Hello, I need help. The following subroutine performs the conversion from String to Char array. Both the UNO and the ESP8266 were functional. After using for ESP, the translation does not report any error, but the conversion does not work.
char_password is allocated on the stack as a local variable to the char * passwprd_char function, you can return a pointer to it but as soon as you return the memory is available to be used by anything else so is effectively lost.
Is there any reason why ESP32 behaves differently than ESP8266?
It is not performing differently, that method doesn’t work on an ESP8266 either. If you need pass a char* you have to create it within the scope that is calling the function (or globally but that has different issues in size.)
Basically you can’t write a function returning a char*, simply because you return the pointer and then free the stack, unless the pointer to nothing is all you’d want.
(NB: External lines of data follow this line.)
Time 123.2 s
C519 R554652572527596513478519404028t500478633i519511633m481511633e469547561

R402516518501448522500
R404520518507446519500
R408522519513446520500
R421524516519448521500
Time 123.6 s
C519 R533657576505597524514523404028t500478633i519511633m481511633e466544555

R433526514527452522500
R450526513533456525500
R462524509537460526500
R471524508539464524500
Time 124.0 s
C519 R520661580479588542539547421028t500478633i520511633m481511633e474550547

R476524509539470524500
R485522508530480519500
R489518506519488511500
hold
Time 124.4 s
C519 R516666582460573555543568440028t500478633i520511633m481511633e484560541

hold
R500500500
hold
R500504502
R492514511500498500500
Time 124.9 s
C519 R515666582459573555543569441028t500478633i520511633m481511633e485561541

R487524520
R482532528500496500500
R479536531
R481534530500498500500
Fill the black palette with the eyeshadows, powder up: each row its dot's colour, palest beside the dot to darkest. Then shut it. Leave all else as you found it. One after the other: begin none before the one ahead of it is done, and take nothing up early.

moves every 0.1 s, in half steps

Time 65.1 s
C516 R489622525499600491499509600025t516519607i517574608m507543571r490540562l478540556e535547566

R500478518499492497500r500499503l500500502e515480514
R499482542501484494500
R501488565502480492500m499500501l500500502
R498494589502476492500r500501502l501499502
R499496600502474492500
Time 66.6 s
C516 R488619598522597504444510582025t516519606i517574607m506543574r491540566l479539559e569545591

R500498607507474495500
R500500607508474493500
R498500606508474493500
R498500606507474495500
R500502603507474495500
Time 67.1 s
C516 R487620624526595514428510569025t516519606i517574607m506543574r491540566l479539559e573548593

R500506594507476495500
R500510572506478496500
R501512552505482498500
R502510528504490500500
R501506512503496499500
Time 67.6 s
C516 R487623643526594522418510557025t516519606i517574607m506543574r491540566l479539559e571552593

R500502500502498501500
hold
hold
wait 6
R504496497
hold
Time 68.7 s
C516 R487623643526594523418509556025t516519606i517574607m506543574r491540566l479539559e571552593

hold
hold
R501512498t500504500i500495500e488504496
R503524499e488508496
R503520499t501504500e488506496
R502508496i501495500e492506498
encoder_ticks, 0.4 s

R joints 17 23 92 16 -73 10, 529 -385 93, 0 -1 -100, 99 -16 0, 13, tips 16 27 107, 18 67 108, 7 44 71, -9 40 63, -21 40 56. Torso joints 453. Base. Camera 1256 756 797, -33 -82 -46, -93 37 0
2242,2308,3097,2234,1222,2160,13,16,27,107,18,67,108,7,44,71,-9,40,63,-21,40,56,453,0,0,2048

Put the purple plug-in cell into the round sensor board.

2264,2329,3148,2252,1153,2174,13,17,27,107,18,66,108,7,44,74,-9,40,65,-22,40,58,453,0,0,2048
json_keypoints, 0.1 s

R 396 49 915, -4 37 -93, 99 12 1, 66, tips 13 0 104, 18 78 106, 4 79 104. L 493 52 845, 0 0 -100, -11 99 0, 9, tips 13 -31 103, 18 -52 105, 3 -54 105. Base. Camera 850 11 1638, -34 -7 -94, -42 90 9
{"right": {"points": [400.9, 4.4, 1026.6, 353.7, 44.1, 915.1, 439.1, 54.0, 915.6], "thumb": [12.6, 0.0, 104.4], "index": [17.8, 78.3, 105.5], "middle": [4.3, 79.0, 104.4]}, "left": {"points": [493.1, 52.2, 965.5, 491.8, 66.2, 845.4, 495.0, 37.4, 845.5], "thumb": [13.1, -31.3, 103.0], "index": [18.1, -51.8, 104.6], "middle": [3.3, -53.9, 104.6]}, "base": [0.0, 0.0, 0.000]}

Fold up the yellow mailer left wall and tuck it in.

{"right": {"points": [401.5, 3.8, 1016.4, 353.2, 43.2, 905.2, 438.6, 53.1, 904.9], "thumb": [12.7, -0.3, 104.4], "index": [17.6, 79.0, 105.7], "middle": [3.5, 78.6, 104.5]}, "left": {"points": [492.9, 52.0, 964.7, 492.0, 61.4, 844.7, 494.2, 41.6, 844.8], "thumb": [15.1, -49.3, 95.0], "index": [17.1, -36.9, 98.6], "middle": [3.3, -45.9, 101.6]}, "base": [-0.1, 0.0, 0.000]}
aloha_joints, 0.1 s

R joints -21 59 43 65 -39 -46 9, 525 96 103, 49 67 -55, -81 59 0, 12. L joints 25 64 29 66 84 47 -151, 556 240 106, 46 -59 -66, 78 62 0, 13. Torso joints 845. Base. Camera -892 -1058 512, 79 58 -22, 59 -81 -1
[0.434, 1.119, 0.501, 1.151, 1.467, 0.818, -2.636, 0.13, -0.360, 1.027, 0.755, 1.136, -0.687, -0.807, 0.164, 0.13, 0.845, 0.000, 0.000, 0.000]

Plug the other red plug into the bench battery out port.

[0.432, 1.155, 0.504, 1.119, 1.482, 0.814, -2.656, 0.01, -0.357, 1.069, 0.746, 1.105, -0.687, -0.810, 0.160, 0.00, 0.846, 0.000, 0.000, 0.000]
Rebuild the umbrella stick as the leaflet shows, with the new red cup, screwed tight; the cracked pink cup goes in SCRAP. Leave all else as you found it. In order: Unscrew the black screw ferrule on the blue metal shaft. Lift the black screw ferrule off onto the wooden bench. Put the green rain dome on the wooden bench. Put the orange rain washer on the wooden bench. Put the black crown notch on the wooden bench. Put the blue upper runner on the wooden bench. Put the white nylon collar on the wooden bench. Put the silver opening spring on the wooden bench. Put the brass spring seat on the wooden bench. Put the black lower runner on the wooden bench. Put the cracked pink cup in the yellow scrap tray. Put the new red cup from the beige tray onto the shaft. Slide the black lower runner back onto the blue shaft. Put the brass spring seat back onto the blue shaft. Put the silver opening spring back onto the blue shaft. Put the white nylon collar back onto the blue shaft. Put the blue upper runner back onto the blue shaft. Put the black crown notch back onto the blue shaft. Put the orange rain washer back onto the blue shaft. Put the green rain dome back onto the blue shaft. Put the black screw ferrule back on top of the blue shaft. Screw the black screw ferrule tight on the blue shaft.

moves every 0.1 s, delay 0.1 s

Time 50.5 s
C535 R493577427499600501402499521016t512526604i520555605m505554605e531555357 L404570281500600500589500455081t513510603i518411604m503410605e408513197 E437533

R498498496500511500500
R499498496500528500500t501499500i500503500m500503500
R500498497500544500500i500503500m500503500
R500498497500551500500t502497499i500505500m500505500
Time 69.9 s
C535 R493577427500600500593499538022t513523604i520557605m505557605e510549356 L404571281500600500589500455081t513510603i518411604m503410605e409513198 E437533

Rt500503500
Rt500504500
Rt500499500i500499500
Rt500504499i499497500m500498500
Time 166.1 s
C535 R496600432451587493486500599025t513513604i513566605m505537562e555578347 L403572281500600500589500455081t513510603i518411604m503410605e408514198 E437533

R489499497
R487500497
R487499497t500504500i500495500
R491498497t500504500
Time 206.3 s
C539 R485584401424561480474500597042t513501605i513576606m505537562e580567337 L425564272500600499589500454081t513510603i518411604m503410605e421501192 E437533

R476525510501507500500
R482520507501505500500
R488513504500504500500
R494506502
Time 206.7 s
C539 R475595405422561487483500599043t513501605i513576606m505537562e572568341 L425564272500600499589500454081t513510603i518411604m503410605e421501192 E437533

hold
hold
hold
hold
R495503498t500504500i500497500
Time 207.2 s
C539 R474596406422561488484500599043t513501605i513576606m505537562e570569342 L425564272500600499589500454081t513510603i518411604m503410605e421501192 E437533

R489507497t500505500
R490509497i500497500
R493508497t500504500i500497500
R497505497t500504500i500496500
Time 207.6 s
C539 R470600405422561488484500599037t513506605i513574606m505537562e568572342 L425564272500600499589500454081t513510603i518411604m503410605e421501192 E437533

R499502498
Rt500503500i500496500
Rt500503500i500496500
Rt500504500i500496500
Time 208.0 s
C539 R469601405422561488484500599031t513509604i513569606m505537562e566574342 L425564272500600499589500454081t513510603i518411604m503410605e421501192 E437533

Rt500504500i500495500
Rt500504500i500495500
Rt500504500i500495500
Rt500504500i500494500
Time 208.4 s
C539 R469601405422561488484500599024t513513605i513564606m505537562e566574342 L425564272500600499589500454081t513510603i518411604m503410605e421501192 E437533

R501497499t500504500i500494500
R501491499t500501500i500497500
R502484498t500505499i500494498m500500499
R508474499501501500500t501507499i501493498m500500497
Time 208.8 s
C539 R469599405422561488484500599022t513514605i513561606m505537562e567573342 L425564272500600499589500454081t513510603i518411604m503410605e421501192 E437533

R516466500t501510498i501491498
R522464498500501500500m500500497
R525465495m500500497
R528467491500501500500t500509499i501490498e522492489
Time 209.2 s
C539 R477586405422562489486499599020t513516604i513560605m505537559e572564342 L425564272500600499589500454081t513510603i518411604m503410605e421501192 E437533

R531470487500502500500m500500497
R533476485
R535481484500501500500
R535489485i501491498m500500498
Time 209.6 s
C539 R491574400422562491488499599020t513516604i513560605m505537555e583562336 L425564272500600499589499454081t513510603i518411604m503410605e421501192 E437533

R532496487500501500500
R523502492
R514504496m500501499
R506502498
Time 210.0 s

Hence you can return a String, because it is an object created on the heap. If you put those lines in the function that calls the function that takes the char* as an argument, all is fine.
Deva_Rishi:
It is not performing differently, that method doesn’t work on an ESP8266 either. If you need pass a char* you have to create it within the scope that is calling the function (or globally but that has different issues in size.)
Basically you can’t write a function returning a char*, simply because you return the pointer and then free the stack, unless the pointer to nothing is all you’d want. Hence you can return a String, because it is an object created on the heap. If you put those lines in the function that calls the function that takes the char* as an argument, all is fine.
This subroutine worked until the transfer to ESP32.
Can you show me an example?
borgm:
This subroutine worked until the transfer to ESP32.
No it did not "work". You simply got lucky that the particular stack locations weren't overwritten before you tried to access the returned value. The fact that bad code appears to "work" on one platform is no guarantee that it will appear to "work" on others. You'd have to look at the assembler code produced for each processor to trace the reason why.